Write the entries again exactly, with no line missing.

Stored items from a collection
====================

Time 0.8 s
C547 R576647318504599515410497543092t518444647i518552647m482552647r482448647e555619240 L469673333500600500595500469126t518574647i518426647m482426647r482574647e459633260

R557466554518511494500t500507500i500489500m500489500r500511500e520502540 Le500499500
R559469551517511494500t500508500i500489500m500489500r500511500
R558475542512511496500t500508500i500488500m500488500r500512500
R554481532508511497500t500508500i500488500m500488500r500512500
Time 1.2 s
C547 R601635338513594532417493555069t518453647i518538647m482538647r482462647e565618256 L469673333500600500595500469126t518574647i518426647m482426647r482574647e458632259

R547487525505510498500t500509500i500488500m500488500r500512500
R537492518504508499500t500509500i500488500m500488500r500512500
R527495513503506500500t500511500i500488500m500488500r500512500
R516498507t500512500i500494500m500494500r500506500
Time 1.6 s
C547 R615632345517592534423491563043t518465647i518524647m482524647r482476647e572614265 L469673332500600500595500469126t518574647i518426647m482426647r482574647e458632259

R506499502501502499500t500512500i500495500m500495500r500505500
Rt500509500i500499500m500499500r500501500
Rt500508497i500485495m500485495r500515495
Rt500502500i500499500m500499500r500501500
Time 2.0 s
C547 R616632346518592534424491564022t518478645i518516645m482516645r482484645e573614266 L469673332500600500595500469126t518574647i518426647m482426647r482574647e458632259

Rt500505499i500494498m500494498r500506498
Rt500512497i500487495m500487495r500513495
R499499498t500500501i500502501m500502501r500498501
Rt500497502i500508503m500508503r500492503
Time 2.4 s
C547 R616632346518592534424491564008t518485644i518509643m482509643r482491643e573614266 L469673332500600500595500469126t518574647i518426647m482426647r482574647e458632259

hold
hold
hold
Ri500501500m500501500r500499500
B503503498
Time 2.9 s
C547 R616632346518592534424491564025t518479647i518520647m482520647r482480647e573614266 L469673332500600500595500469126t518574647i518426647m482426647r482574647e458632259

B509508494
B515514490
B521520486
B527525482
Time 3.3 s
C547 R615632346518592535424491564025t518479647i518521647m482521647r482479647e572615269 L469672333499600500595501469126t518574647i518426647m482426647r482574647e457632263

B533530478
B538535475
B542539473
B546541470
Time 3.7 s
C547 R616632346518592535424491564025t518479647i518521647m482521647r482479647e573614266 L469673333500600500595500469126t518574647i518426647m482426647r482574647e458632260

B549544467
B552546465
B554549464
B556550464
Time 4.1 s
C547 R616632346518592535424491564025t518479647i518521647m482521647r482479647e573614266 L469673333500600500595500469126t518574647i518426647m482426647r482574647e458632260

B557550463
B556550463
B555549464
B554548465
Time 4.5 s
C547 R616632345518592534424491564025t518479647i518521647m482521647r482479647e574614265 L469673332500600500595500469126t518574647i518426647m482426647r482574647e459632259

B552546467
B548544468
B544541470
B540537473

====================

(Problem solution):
Time 0.8 s
C547 R576647318504599515410497543092t518444647i518552647m482552647r482448647e555619240 L469673333500600500595500469126t518574647i518426647m482426647r482574647e459633260

R557466554518511494500t500507500i500489500m500489500r500511500e520502540 Le500499500
R559469551517511494500t500508500i500489500m500489500r500511500
R558475542512511496500t500508500i500488500m500488500r500512500
R554481532508511497500t500508500i500488500m500488500r500512500
Time 1.2 s
C547 R601635338513594532417493555069t518453647i518538647m482538647r482462647e565618256 L469673333500600500595500469126t518574647i518426647m482426647r482574647e458632259

R547487525505510498500t500509500i500488500m500488500r500512500
R537492518504508499500t500509500i500488500m500488500r500512500
R527495513503506500500t500511500i500488500m500488500r500512500
R516498507t500512500i500494500m500494500r500506500
Time 1.6 s
C547 R615632345517592534423491563043t518465647i518524647m482524647r482476647e572614265 L469673332500600500595500469126t518574647i518426647m482426647r482574647e458632259

R506499502501502499500t500512500i500495500m500495500r500505500
Rt500509500i500499500m500499500r500501500
Rt500508497i500485495m500485495r500515495
Rt500502500i500499500m500499500r500501500
Time 2.0 s
C547 R616632346518592534424491564022t518478645i518516645m482516645r482484645e573614266 L469673332500600500595500469126t518574647i518426647m482426647r482574647e458632259

Rt500505499i500494498m500494498r500506498
Rt500512497i500487495m500487495r500513495
R499499498t500500501i500502501m500502501r500498501
Rt500497502i500508503m500508503r500492503
Time 2.4 s
C547 R616632346518592534424491564008t518485644i518509643m482509643r482491643e573614266 L469673332500600500595500469126t518574647i518426647m482426647r482574647e458632259

hold
hold
hold
Ri500501500m500501500r500499500
B503503498
Time 2.9 s
C547 R616632346518592534424491564025t518479647i518520647m482520647r482480647e573614266 L469673332500600500595500469126t518574647i518426647m482426647r482574647e458632259

B509508494
B515514490
B521520486
B527525482
Time 3.3 s
C547 R615632346518592535424491564025t518479647i518521647m482521647r482479647e572615269 L469672333499600500595501469126t518574647i518426647m482426647r482574647e457632263

B533530478
B538535475
B542539473
B546541470
Time 3.7 s
C547 R616632346518592535424491564025t518479647i518521647m482521647r482479647e573614266 L469673333500600500595500469126t518574647i518426647m482426647r482574647e458632260

B549544467
B552546465
B554549464
B556550464
Time 4.1 s
C547 R616632346518592535424491564025t518479647i518521647m482521647r482479647e573614266 L469673333500600500595500469126t518574647i518426647m482426647r482574647e458632260

B557550463
B556550463
B555549464
B554548465
Time 4.5 s
C547 R616632345518592534424491564025t518479647i518521647m482521647r482479647e574614265 L469673332500600500595500469126t518574647i518426647m482426647r482574647e459632259

B552546467
B548544468
B544541470
B540537473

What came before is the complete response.